Teaching Students About Robert F. Kennedy: A Comprehensive Guide


Robert F. Kennedy is an iconic figure in American history. He was a crucial force in the civil rights movement, the war on poverty, and was a staunch advocate for peace. As educators, it is important to impart knowledge about his life and contributions to our students to help them understand the power of their voice and the importance of civic engagement.

1. Start with a brief biography

Begin by giving your students a brief overview of Robert F. Kennedy’s life. Born in 1925, Robert F. Kennedy was a brother of President John F. Kennedy and served as Attorney General during his brother’s time in office. He was later elected as a New York senator and became known for his dedication to human rights, social justice, and combating organized crime. His life tragically ended in 1968 when he was assassinated during his presidential campaign.

2. Discuss his role as Attorney General

As Attorney General, Robert F. Kennedy played a pivotal role in enforcing civil rights legislation and dismantling organized crime syndicates. Explore with your students the efforts he took to integrate schools and public spaces while also shedding light on his fight against the Mafia by mobilizing federal resources.

3. Dive into his senatorial accomplishments

As a senator from New York, Robert F. Kennedy championed many progressive policies such as education reform, healthcare access, and economic equality for minority groups and low-income families.
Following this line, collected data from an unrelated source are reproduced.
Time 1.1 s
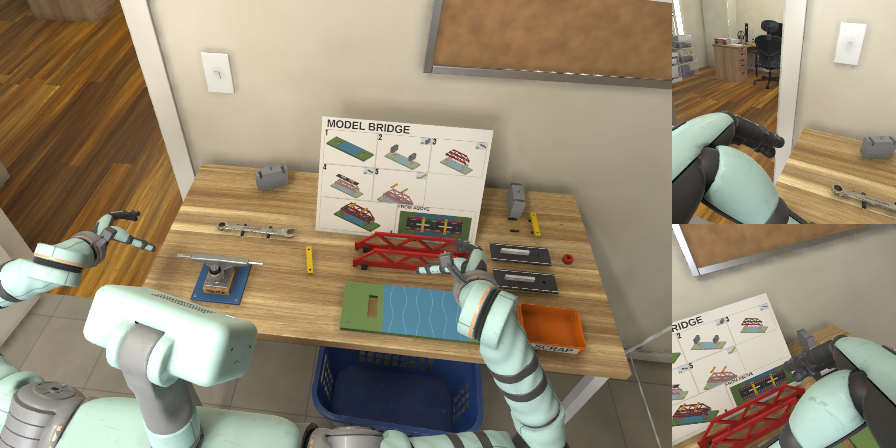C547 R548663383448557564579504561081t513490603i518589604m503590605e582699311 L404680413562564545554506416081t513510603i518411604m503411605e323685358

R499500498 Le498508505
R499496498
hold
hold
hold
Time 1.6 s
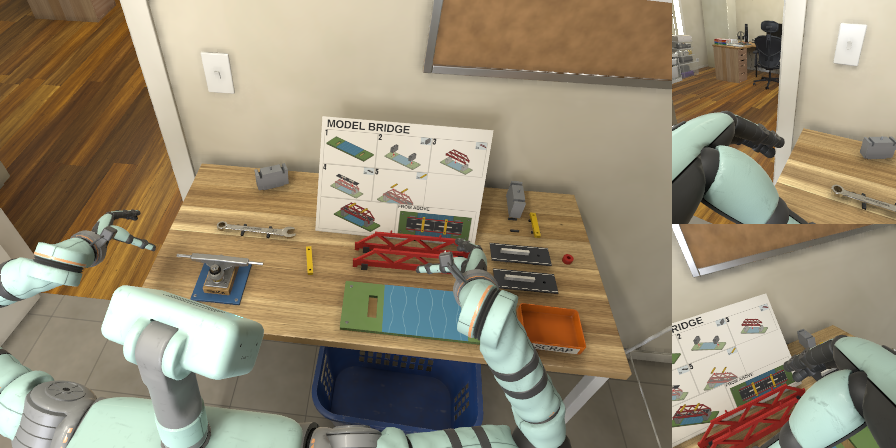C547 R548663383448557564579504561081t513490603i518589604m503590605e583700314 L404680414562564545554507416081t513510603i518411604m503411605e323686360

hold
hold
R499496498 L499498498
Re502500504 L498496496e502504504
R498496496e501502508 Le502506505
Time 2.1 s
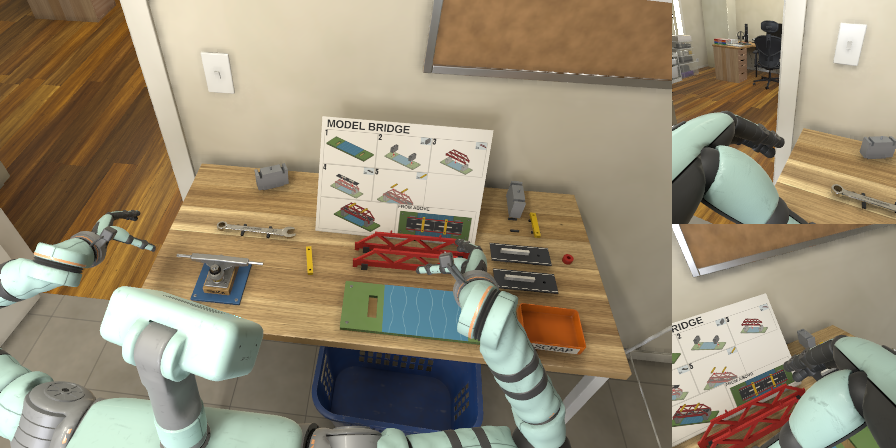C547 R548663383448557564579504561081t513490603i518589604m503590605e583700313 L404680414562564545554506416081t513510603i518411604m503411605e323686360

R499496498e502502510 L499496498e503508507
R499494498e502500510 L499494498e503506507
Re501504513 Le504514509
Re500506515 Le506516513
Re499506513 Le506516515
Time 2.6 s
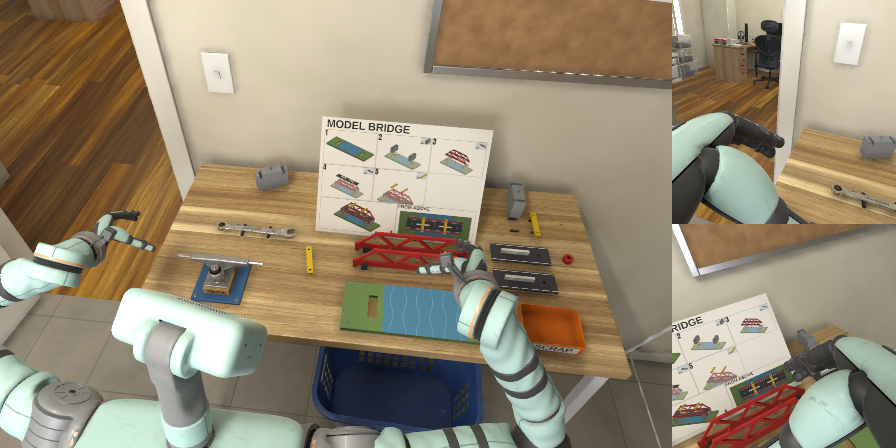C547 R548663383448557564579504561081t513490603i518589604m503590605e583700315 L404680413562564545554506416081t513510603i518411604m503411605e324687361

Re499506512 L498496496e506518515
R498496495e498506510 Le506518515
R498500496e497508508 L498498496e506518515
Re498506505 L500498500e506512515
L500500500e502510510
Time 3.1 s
Encourage your students to examine how these policies continue to shape our nation today.

4. Analyze his presidential campaign

While studying his presidential bid, discuss with your students how Robert F. Kennedy’s vision for America centered on healing racial divisions, ending poverty and promoting peace across the globe. Investigate the issues he campaigned on and how they resonate with current social causes today.

5. The assassination and its impact on American politics

Finally, guide your students through the events revolving around Robert F. Kennedy’s assassination on June 5, 1968, after winning the California Democratic primary. Delve into the immediate aftermath, including public reactions and the subsequent trial of Sirhan Sirhan, the man convicted of his murder.


By teaching students about Robert F. Kennedy, they not only gain knowledge about a vital figure in American history but also better understand the power of compassion and determination in promoting social change. By doing so, we can inspire a new generation to continue working towards a better tomorrow, emboldened by Kennedy’s legacy and unyielding spirit.